Usaha Pelarian Seorang Istri

Usaha Pelarian Seorang Istri
Bab 11. Berhasil


Nisa berekspresi gugup saat menyadari tatapan sinis Keyran. "Sebelum itu, bolehkah saya bertanya sesuatu kepada Bapak?"


"Tentang apa?" Keyran merespons dingin.


Oh, gadis ini rupanya ingin mengawali dengan sopan. Akan aku tunggu sampai mana kau bisa mempertahankan sifat sok sopanmu itu. Aku ingin melihat bagaimana kau akan bertingkah kurang ajar nantinya.


"Menurut bapak selama saya di sini, saya bekerja dengan baik dan jujur, kan?"


"Lantas ...?"


Cukup pintar, gadis ini menyanjung diri sendiri dan menunjukkan kalau dia orang yang jujur. Langkah awal yang bagus untuk menjilat seseorang. Tapi dia ada benarnya, dia memang melakukan pekerjaan dengan baik.


"Apa boleh saya meminta suatu hal yang agak memalukan pada Bapak?"


"Hal memalukan?"


Ini dia! Akhirnya dia mulai bertindak kurang ajar. Memangnya kau menginginkan hal memalukan seperti apa?


"I-ini ... sebagian orang menganggap hal itu biasa, tapi bagi saya itu merupakan hal yang sangat memalukan. Dan ini juga merupakan pertama kali bagi saya. Saya sebenarnya tidak ingin, tapi saya terpaksa."


"Apa yang membuatmu terpaksa?"


Gadis ini tanpa malu mengatakan kalau itu pertama kali baginya. Apa yang membuat gadis ini terpaksa sampai-sampai nekat melakukan hal serendah itu?


"...." Tiba-tiba Nisa terdiam.


Bagaimana ini? Apa aku jujur saja? Siapa tahu dia kasihan terhadap nasibku. Lalu dia setuju dengan apa yang akan aku minta.


"Kenapa diam?" tanya Keyran sambil menatap Nisa dengan tatapan mata yang sinis.


Gadis ini tidak menjawab rupanya. Apa jangan-jangan dia berbohong kalau dia terpaksa? Tapi sebaliknya, dia memang menginginkan hal itu. Padahal kalau dinilai dari penampilannya dia terlihat seperti gadis alim yang polos. Tidak disangka kalau dia ternyata gadis licik dan busuk!


"Pak, hal ini berhubungan dengan masa depan saya. Saya dipaksa untuk menikahi seorang pria tua. Jadi saya mohon, tolong bapak membantu saya! Saya akan sangat berterima kasih jika bapak dapat membantu saya!" pinta Nisa dengan tampang memelas.


"Heh! Membantumu?" Keyran menatap dengan tatapan merendahkan.
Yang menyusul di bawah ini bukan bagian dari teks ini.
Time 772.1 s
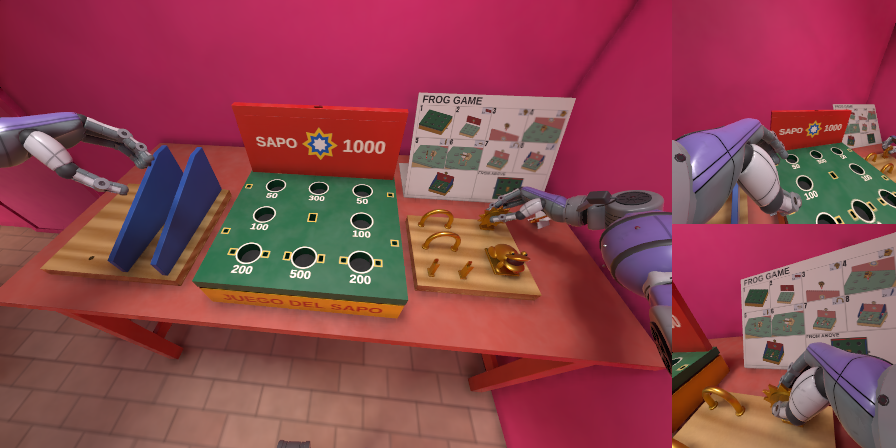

"Iya! Ini merupakan pertama kalinya saya meminjam uang. Saya pasti akan melunasi hutang saya, bahkan saya rela bekerja di perusahaan bapak sampai hutang saya lunas. Saya pasti akan melunasi hutang saya secepatnya! Jadi tolong, bisakah bapak membantu saya?"


"...." Keyran terdiam.


Apa!? Jadi hal yang dia maksud memalukan dan pertama kali itu hutang! Ternyata aku salah sangka, aku pikir dia akan menjual dirinya seperti perempuan murahan lainnya. Sepertinya gadis ini memang orang yang polos.


"...." Nisa juga ikut diam dan menatap Keyran dengan tatapan bingung.


Kenapa Pak CEO diam? Apa dia tidak mau meminjamkan uang padaku? Kalau dipikir-pikir masuk akal juga sih, aku kan baru mulai bekerja beberapa hari. Tapi, dia kan orang kaya. Pelit banget sih? Aku sumpahin kamu jomblo seumur hidup!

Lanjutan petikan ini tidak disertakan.